Created on 2007-11-29 09:43 by ntoronto, last changed 2022-04-11 14:56 by admin. This issue is now closed.

Files
File name	Uploaded	Description	Edit
fastglobals.patch.txt	ntoronto, 2007-11-29 09:43
fastglobals_test.py	arkanes, 2007-11-29 16:07
fastglobals-1.patch.txt	ntoronto, 2007-12-01 23:00

Messages (18)
msg57927 - (view)	Author: Neil Toronto (ntoronto)	Date: 2007-11-29 09:43
I've attached a patch that reduces LOAD_GLOBAL access time by 19% for globals and 45% for builtins. In my tests, that's barely slower than LOAD_FAST in both cases. The approach is to cache pointers to dictionary entries rather than caching dictionary values as is usually suggested. Dictionaries keep a 64-bit "version" internally that is incremented whenever at least one entry pointer would become invalid. PyFastGlobalsObject is a dictionary adapter, allowing quick access to it using an index instead of a key object.
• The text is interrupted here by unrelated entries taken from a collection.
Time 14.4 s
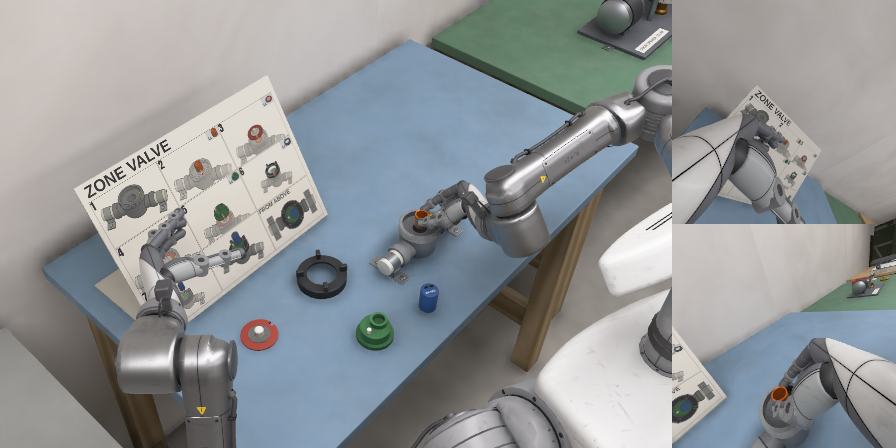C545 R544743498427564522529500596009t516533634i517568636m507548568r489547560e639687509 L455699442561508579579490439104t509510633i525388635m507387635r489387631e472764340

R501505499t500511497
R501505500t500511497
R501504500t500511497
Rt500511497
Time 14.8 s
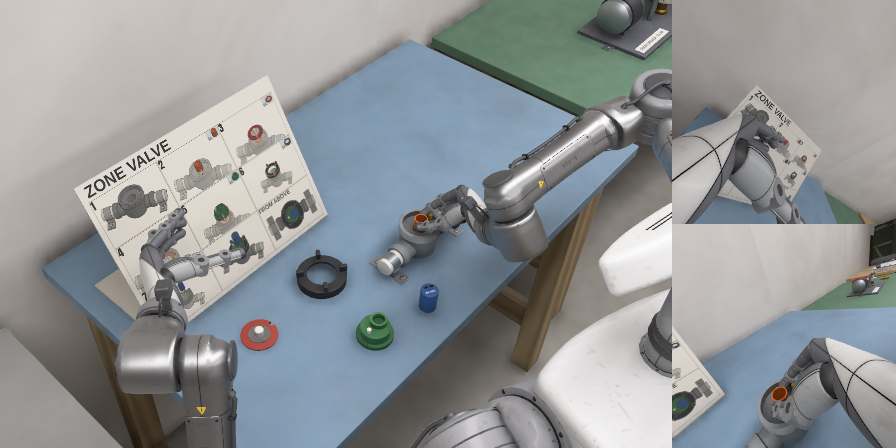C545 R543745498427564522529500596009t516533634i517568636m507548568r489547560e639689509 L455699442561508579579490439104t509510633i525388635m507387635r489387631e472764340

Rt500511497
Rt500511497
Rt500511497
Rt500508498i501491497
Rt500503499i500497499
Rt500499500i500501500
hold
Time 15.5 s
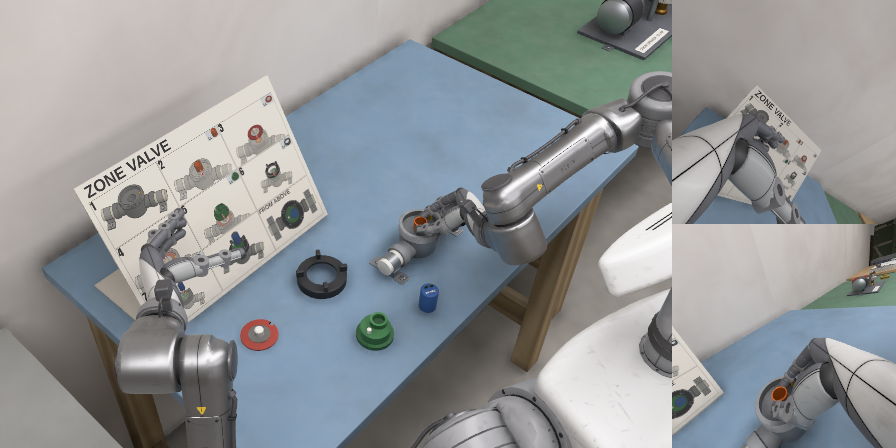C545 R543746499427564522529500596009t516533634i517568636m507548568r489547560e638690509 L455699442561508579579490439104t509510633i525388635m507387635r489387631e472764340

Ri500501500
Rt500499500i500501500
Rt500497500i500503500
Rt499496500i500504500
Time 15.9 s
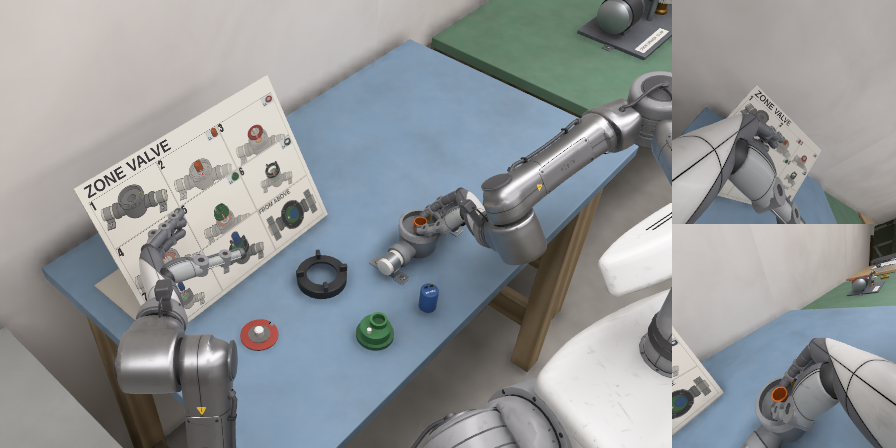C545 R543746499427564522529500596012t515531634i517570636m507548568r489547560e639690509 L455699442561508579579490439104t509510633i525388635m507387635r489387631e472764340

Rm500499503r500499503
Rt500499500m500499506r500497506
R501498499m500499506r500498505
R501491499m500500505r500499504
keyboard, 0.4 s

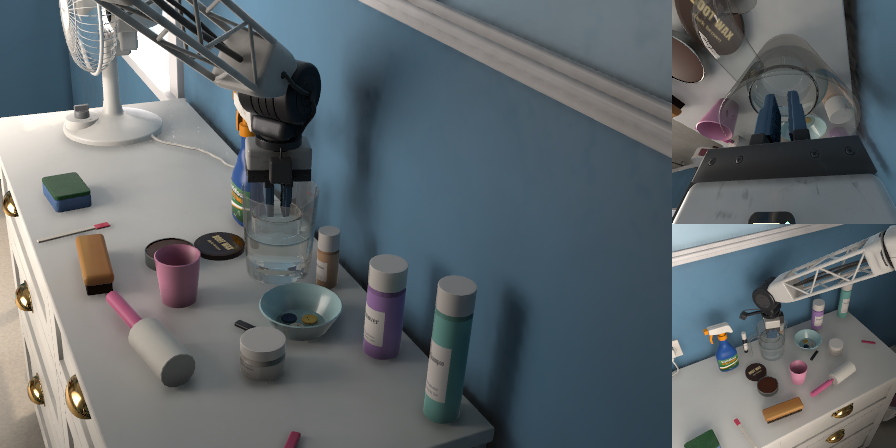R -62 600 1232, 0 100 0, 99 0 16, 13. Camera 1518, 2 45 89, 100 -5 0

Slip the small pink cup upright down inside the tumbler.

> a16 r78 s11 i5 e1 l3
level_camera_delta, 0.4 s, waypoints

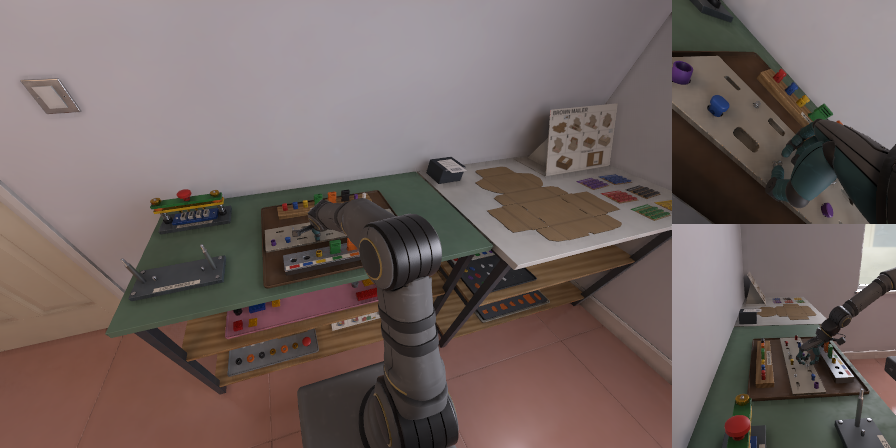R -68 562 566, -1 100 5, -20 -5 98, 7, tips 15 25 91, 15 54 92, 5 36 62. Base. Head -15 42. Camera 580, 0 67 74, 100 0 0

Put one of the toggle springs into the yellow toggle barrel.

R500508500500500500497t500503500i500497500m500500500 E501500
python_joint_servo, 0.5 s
It ensures that its entry pointers are always valid (by comparing a stored version number against the dictionary's) before retrieving values from them. A script of microbenchmarks, fastglobals_test.py, is included in the patch. My dual-core Intel T2300 1.66GHz on Ubuntu 7.04 (compiled with -DNDEBUG -g -O3), gets the following results: Test 2.6a0 trunk 2.6a0 fastglobals % time ---- ----------- ----------------- ---------- Dict ins/del (100000) 41.27 41.59 1.01 Dict get (100000) 21.37 21.35 1.00 Dict set (100000) 21.36 21.33 1.00 Local get (1000000) 15.64 15.60 1.00 Local set (1000000) 16.83 16.94 1.01 Global get (1000000) 21.09 17.04 0.81* Global set (1000000) 34.15 22.80 0.67* Builtin get (1000000) 30.99 17.04 0.55* Function call (100000) 32.87 33.00 1.00 Listcomp (100000) 28.65 25.17 0.88* Pystone 1.1 (500000) 12.46 11.68 0.94* PYBENCH 2.0 9.10 9.05 0.99 (* = probably significant) All regressions that aren't skipped pass except test_gc. I've probably got a refcount issue or unbreakable cycle somewhere.
msg57929 - (view)	Author: Christian Heimes (christian.heimes) *	Date: 2007-11-29 12:46
When I run the code of test_gc.py test_function() in a shell I'm getting the expected result of 2 collected items: gc: collectable <dict 0xb78aa13c> gc: collectable <function 0xb78a9374> However the same code embedded in the test suite collects two additional objects: gc: collectable <dict 0x830061c> gc: collectable <function 0x82a3d54> gc: collectable <fastglobals 0x82a4244> gc: collectable <tuple 0x82a168c> I've used gc.set_debug(gc.DEBUG_LEAK) to get the information
msg57933 - (view)	Author: Chris Mellon (arkanes)	Date: 2007-11-29 16:07
In funcobject.c:PyFunction_New, the declarations of op and __name__ need to be moved to the top of the function to compile in MSVC, and if accepted the fastglobals.c file needs to be added to PCBuild. In the test script, the use of import * generates syntax warnings that make the output awkward to read, and the benchmark for dict_get is actually running dict_set. I'm attaching the fixed copy of the test script I used. I see roughly the same speed ups (MSVC 7.1, Windows XP, Intel Core2 Duo @ 2.13Ghz), but I see a 10% slowdown in the dict-insert/delete and dict-set benchmarks which I find very troubling. Test Trunk fastglobals Time difference -------------------------------------------------- Dict insert/del 2.002495495 2.207409125 1.102329134 Dict get 0.750253205 0.745576662 0.993766714 Dict set 0.982695921 1.114997766 1.13463152 Local get 0.533387029 0.51337118 0.96247406 Local set 0.596565774 0.614124914 1.029433703 Global get 0.935605073 0.731136584 0.78145855 Global set 1.48638532 1.03868462 0.69879903 Builtin get 1.392606367 0.735180673 0.52791707 Function call 1.938705781 1.716233004 0.885246756 List comp 1.547780105 1.188215756 0.767690289 PyBench shows an overall slowdown - String mappings in particular, string/unicode predicates, and new instance creation all show significant slowdowns. The results are fairly verbose so I've uploaded them as a google docs spreadsheet at http://spreadsheets.google.com/ccc?key=p7g0z40g_NpvH5UpPTpr-Ag&hl=en I notice that you create a new PyFastGlobals object in every call to PyEval_EvalCode. This might explain some of the general case slowdown, is this really what you want to do?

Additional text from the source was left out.